Sepang is MotoGP's favoured winter test track and, after a promising first test, Ducati struggled in February's second and final three-day visit, when lead rider Valentino Rossi was left tenth on the timesheets.
But that was when the new-for-2012 aluminium frame was in its very early stages of development and this weekend will prove just how much Ducati has closed the gap.
The track characteristics could also help - last weekend's Motegi round saw Rossi and Nicky Hayden struggle for traction under hard acceleration, but Sepang has a much more flowing layout.
“We'll see what awaits us at Sepang, because we didn't do very well there during the winter tests. Still, many months have passed since then, and now with the new frame and swingarm, the bike is better,” said Rossi, who finished seventh in Japan.
“The race and the whole weekend will certainly be very difficult because of the high temperatures, which present a challenge for both the bike and the riders. That said, it's obviously not our first time, and we know what to expect. We'll try to do our best.”
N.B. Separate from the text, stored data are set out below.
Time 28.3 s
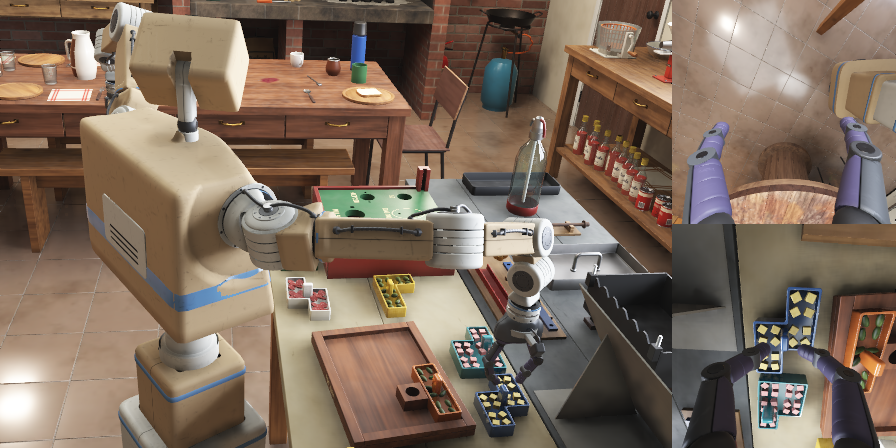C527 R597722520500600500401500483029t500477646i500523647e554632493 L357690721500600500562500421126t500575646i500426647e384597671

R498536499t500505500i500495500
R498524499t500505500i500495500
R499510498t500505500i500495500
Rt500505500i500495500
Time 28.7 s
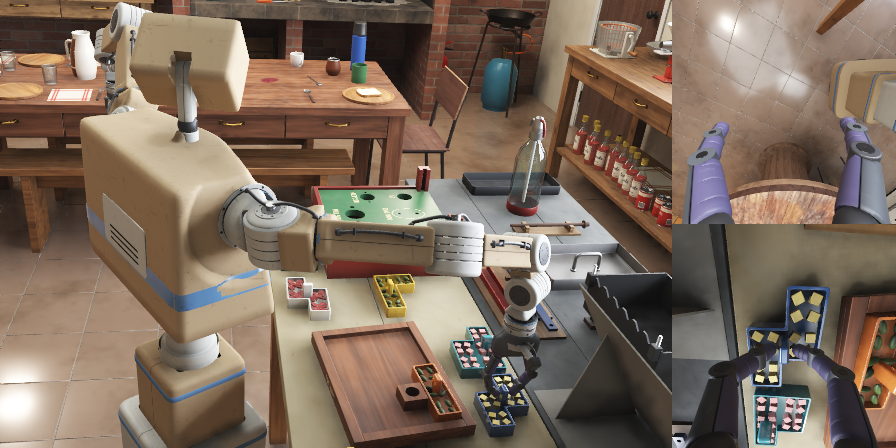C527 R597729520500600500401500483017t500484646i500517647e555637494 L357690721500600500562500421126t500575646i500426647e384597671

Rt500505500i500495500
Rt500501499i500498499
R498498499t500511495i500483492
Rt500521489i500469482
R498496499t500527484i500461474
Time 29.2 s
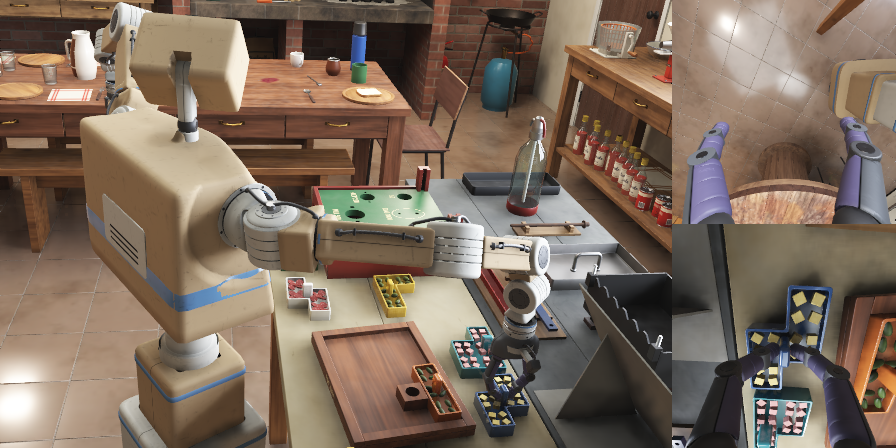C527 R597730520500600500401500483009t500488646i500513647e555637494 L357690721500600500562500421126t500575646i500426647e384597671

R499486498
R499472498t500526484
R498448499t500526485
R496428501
The weekend will also be tough from a personal point of view, marking the one-year anniversary of Marco Simoncelli's tragic accident, which Rossi and Colin Edwards were involved in.
Rossi's team-mate Nicky Hayden revealed there will be a 'few new parts' to try and the American hopes for less problems with his injured wrist.
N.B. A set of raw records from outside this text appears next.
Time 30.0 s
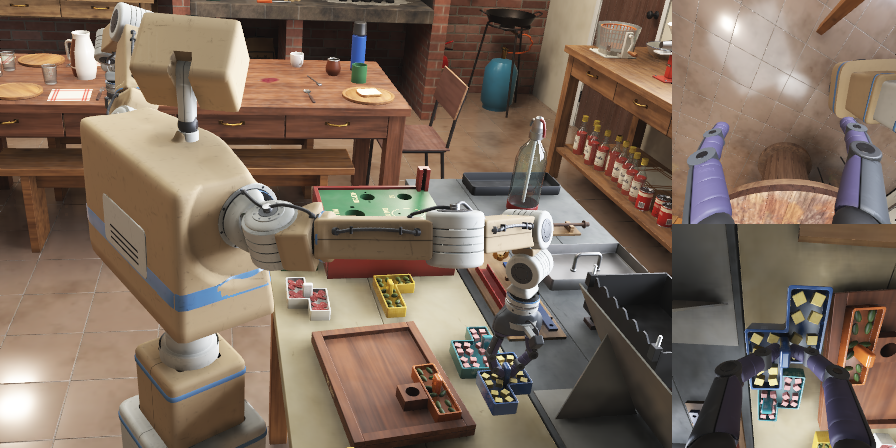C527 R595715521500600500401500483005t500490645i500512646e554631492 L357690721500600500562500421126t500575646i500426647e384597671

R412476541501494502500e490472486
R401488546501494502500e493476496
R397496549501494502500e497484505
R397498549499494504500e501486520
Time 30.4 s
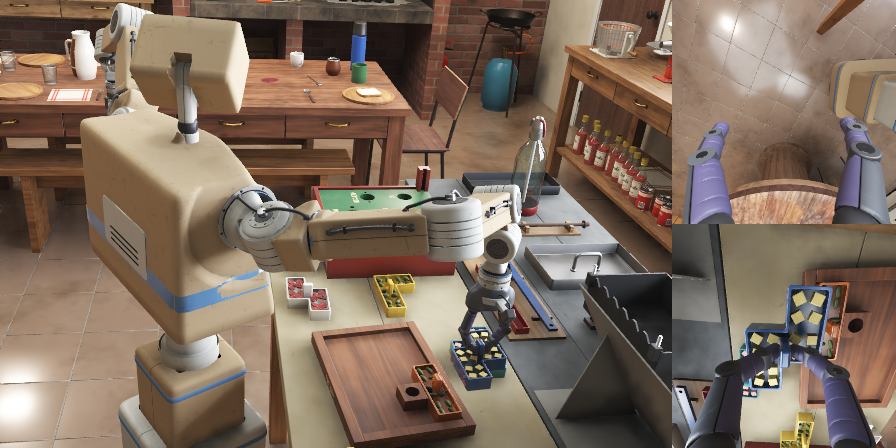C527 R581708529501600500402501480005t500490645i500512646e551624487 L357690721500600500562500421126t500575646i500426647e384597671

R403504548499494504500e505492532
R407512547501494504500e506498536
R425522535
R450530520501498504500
“Motegi is behind us, and hopefully Malaysia we can do a better result and have a better weekend,” said Hayden, eighth at Motegi.
“We need to be able to start better on Friday. We do have a few new parts to try this weekend that may help, and hopefully my wrist will be stronger now that it's been three weeks since I hurt it.
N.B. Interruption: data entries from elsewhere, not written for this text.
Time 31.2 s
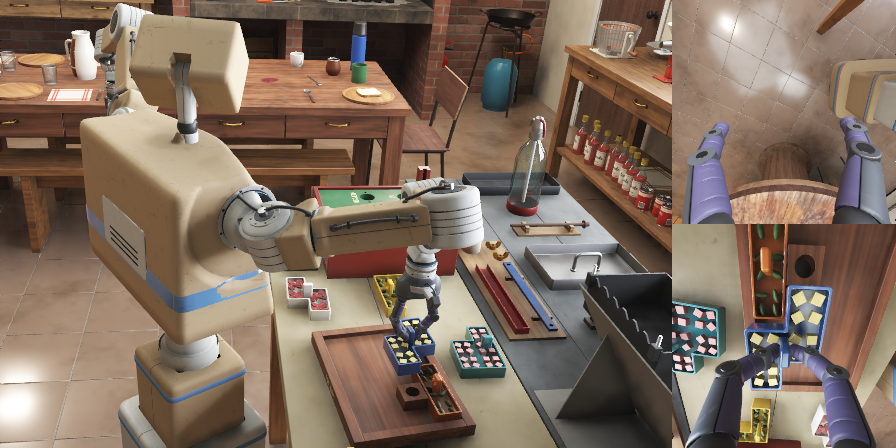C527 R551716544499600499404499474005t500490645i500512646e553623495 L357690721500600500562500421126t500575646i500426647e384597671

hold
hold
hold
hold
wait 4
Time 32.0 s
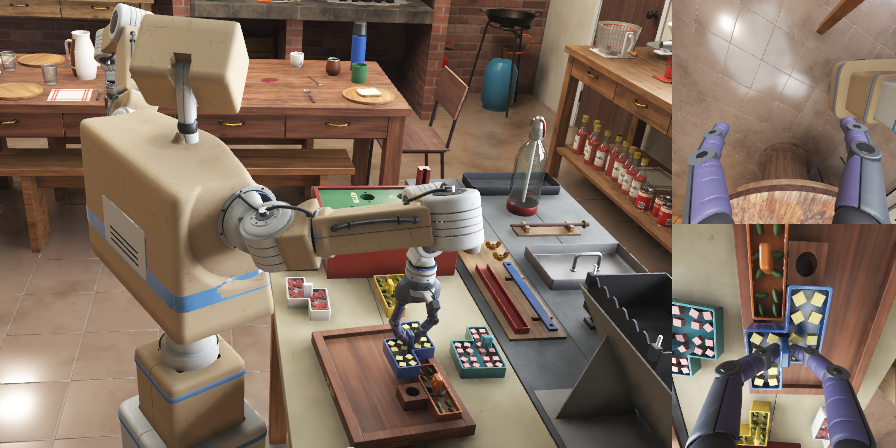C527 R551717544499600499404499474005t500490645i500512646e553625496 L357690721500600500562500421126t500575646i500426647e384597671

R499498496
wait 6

“The track has less downhill braking, so it might not cause me as much pain as it did last weekend.”
Team manager Vittoriano Guareschi weighed up the technical challenge facing the Desmosedici riders.
“Technically speaking, it's a track where, apart from a slow hairpin, there are no stop-and-go sections like those at Motegi, where we suffered on acceleration and on the exits from the tight corners,” he said.
“There are two long straightaways where we can take advantage of our engine's horsepower. It will be important to preserve the tyres by finding a setup that enables us to have a steady performance for the entire race.
“It's something that we've been able to do in recent races but that will be more difficult here at Sepang because of the high temperatures.”